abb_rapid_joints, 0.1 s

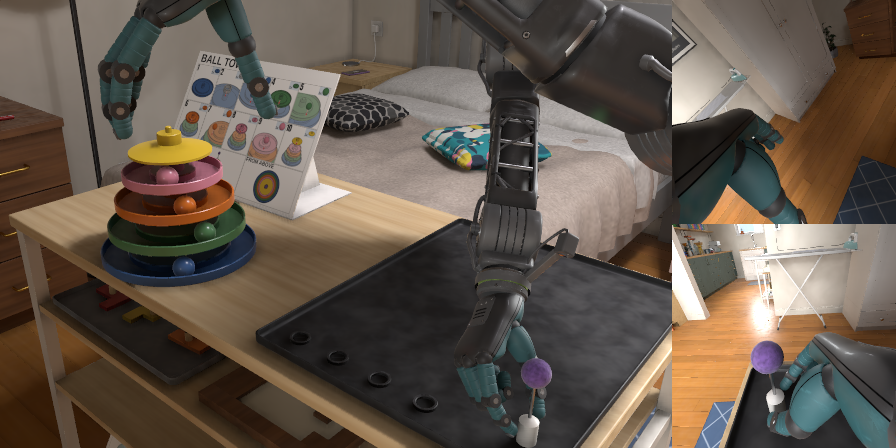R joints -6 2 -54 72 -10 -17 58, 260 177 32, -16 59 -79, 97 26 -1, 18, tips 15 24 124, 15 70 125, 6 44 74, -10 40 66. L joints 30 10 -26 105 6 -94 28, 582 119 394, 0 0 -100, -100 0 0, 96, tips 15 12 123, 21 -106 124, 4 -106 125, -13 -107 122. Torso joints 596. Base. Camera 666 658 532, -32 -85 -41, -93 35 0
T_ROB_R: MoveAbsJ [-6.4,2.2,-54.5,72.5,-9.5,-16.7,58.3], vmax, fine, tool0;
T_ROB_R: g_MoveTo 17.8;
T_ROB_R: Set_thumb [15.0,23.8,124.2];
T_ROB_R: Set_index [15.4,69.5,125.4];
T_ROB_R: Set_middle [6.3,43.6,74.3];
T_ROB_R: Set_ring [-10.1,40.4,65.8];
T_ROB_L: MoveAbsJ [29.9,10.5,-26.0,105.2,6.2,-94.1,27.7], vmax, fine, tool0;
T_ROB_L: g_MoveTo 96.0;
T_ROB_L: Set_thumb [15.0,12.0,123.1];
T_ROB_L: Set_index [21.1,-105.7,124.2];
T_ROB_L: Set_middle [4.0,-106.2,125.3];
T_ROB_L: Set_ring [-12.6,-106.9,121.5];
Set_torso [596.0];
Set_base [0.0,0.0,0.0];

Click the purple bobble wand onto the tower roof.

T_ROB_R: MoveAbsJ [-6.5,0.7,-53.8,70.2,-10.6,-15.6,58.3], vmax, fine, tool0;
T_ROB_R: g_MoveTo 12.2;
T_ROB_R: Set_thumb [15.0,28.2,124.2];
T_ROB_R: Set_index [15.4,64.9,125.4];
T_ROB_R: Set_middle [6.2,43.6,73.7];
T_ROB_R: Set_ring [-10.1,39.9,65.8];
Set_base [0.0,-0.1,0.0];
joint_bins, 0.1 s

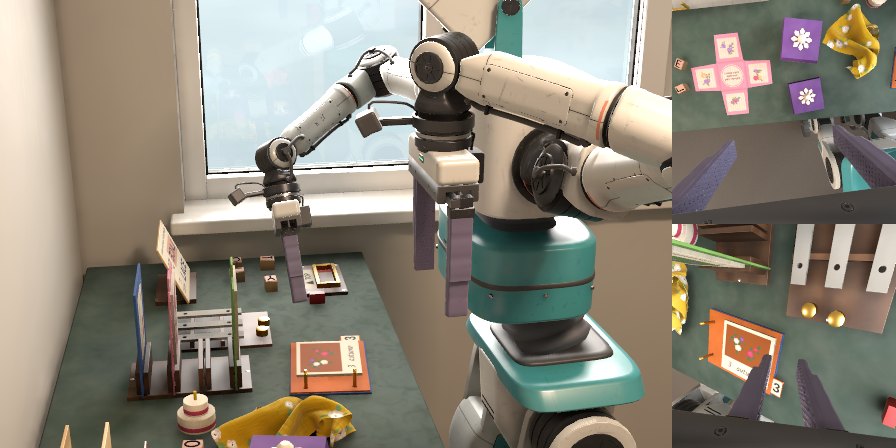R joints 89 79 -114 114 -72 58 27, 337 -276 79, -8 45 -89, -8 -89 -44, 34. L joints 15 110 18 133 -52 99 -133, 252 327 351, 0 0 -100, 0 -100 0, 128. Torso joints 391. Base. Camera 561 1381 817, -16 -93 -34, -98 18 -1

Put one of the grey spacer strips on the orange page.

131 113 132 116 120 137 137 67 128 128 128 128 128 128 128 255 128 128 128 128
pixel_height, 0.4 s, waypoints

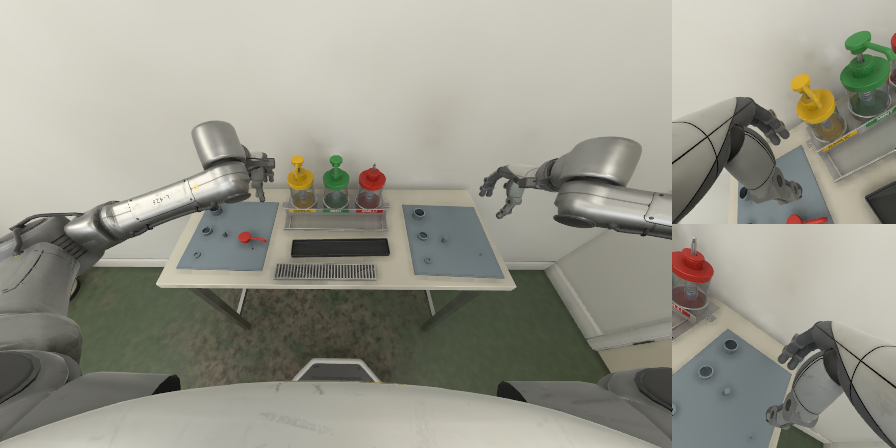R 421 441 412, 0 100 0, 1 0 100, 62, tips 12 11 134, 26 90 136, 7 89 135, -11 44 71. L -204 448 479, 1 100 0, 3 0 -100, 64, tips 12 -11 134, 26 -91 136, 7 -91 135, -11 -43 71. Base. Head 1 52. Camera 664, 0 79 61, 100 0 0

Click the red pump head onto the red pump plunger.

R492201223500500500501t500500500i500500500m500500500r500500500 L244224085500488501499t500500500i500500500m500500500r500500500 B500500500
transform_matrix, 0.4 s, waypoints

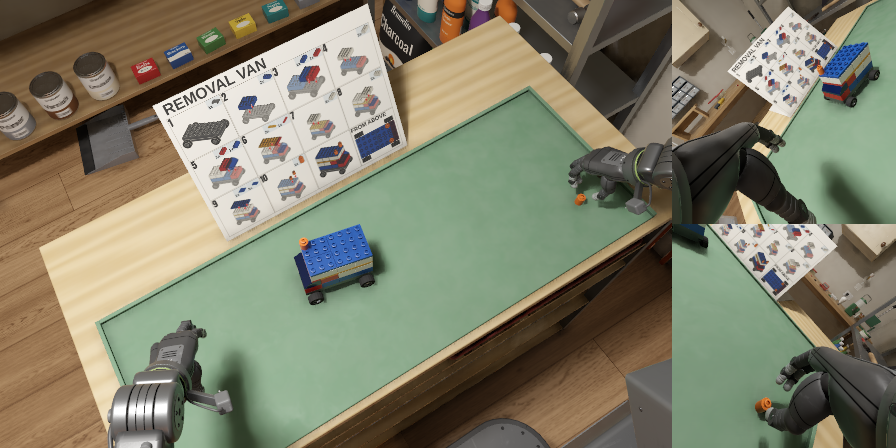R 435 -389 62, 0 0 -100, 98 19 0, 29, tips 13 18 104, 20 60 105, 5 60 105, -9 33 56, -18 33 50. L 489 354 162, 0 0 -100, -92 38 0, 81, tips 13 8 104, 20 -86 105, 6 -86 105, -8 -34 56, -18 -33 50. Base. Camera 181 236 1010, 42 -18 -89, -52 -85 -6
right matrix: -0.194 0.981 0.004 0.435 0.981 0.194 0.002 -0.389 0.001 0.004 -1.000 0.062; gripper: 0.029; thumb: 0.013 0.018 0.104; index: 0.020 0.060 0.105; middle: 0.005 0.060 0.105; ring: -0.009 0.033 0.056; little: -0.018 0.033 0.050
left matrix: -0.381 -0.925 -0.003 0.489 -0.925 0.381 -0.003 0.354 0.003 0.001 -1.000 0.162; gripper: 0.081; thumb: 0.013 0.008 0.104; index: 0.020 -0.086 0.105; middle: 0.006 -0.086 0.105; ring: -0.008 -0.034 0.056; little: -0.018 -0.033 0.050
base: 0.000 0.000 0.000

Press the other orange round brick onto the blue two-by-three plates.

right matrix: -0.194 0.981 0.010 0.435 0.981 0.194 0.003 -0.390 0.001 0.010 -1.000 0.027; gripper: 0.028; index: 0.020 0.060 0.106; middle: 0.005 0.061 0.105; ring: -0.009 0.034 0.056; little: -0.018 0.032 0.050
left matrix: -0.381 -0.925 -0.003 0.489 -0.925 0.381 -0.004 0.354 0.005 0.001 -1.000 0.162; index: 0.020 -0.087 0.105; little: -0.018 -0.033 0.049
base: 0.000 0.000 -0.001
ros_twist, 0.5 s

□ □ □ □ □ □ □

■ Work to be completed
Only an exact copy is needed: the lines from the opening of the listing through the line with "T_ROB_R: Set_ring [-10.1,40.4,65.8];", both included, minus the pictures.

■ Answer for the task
abb_rapid_joints, 0.1 s

R joints -6 2 -54 72 -10 -17 58, 260 177 32, -16 59 -79, 97 26 -1, 18, tips 15 24 124, 15 70 125, 6 44 74, -10 40 66. L joints 30 10 -26 105 6 -94 28, 582 119 394, 0 0 -100, -100 0 0, 96, tips 15 12 123, 21 -106 124, 4 -106 125, -13 -107 122. Torso joints 596. Base. Camera 666 658 532, -32 -85 -41, -93 35 0
T_ROB_R: MoveAbsJ [-6.4,2.2,-54.5,72.5,-9.5,-16.7,58.3], vmax, fine, tool0;
T_ROB_R: g_MoveTo 17.8;
T_ROB_R: Set_thumb [15.0,23.8,124.2];
T_ROB_R: Set_index [15.4,69.5,125.4];
T_ROB_R: Set_middle [6.3,43.6,74.3];
T_ROB_R: Set_ring [-10.1,40.4,65.8];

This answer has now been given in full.